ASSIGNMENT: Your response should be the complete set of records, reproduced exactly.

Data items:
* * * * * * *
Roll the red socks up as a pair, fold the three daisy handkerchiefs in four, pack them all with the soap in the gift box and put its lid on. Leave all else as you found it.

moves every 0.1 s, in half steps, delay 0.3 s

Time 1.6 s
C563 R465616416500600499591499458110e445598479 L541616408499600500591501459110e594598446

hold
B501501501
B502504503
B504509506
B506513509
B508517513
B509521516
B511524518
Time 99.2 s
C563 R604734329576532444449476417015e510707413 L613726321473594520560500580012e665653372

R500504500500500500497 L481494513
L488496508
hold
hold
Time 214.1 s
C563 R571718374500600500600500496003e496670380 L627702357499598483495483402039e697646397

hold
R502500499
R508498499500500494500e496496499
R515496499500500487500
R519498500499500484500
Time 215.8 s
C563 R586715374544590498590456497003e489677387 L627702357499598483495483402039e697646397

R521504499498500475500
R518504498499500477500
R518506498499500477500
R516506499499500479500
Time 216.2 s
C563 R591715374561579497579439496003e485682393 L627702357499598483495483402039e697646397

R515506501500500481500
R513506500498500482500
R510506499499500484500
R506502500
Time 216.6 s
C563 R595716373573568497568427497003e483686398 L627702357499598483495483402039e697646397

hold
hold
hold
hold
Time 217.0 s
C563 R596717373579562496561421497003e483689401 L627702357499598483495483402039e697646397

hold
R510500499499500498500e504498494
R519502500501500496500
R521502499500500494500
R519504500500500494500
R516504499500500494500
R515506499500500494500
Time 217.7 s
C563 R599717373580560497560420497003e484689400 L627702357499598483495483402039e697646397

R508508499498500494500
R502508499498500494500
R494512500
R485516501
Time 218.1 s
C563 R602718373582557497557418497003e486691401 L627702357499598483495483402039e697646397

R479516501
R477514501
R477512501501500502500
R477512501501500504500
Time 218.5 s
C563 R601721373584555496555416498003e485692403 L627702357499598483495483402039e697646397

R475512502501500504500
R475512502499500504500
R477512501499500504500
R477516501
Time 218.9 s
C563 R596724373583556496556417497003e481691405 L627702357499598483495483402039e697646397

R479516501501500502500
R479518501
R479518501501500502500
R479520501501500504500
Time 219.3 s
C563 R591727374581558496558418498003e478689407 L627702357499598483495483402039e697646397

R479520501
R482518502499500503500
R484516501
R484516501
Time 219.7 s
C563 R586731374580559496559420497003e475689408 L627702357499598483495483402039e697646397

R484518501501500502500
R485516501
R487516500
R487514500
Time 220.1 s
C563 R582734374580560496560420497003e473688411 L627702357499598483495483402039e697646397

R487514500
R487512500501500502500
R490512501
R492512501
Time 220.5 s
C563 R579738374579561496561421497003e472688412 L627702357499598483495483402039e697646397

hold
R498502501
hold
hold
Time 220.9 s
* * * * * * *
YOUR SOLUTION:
Roll the red socks up as a pair, fold the three daisy handkerchiefs in four, pack them all with the soap in the gift box and put its lid on. Leave all else as you found it.

moves every 0.1 s, in half steps, delay 0.3 s

Time 1.6 s
C563 R465616416500600499591499458110e445598479 L541616408499600500591501459110e594598446

hold
B501501501
B502504503
B504509506
B506513509
B508517513
B509521516
B511524518
Time 99.2 s
C563 R604734329576532444449476417015e510707413 L613726321473594520560500580012e665653372

R500504500500500500497 L481494513
L488496508
hold
hold
Time 214.1 s
C563 R571718374500600500600500496003e496670380 L627702357499598483495483402039e697646397

hold
R502500499
R508498499500500494500e496496499
R515496499500500487500
R519498500499500484500
Time 215.8 s
C563 R586715374544590498590456497003e489677387 L627702357499598483495483402039e697646397

R521504499498500475500
R518504498499500477500
R518506498499500477500
R516506499499500479500
Time 216.2 s
C563 R591715374561579497579439496003e485682393 L627702357499598483495483402039e697646397

R515506501500500481500
R513506500498500482500
R510506499499500484500
R506502500
Time 216.6 s
C563 R595716373573568497568427497003e483686398 L627702357499598483495483402039e697646397

hold
hold
hold
hold
Time 217.0 s
C563 R596717373579562496561421497003e483689401 L627702357499598483495483402039e697646397

hold
R510500499499500498500e504498494
R519502500501500496500
R521502499500500494500
R519504500500500494500
R516504499500500494500
R515506499500500494500
Time 217.7 s
C563 R599717373580560497560420497003e484689400 L627702357499598483495483402039e697646397

R508508499498500494500
R502508499498500494500
R494512500
R485516501
Time 218.1 s
C563 R602718373582557497557418497003e486691401 L627702357499598483495483402039e697646397

R479516501
R477514501
R477512501501500502500
R477512501501500504500
Time 218.5 s
C563 R601721373584555496555416498003e485692403 L627702357499598483495483402039e697646397

R475512502501500504500
R475512502499500504500
R477512501499500504500
R477516501
Time 218.9 s
C563 R596724373583556496556417497003e481691405 L627702357499598483495483402039e697646397

R479516501501500502500
R479518501
R479518501501500502500
R479520501501500504500
Time 219.3 s
C563 R591727374581558496558418498003e478689407 L627702357499598483495483402039e697646397

R479520501
R482518502499500503500
R484516501
R484516501
Time 219.7 s
C563 R586731374580559496559420497003e475689408 L627702357499598483495483402039e697646397

R484518501501500502500
R485516501
R487516500
R487514500
Time 220.1 s
C563 R582734374580560496560420497003e473688411 L627702357499598483495483402039e697646397

R487514500
R487512500501500502500
R490512501
R492512501
Time 220.5 s
C563 R579738374579561496561421497003e472688412 L627702357499598483495483402039e697646397

hold
R498502501
hold
hold
Time 220.9 s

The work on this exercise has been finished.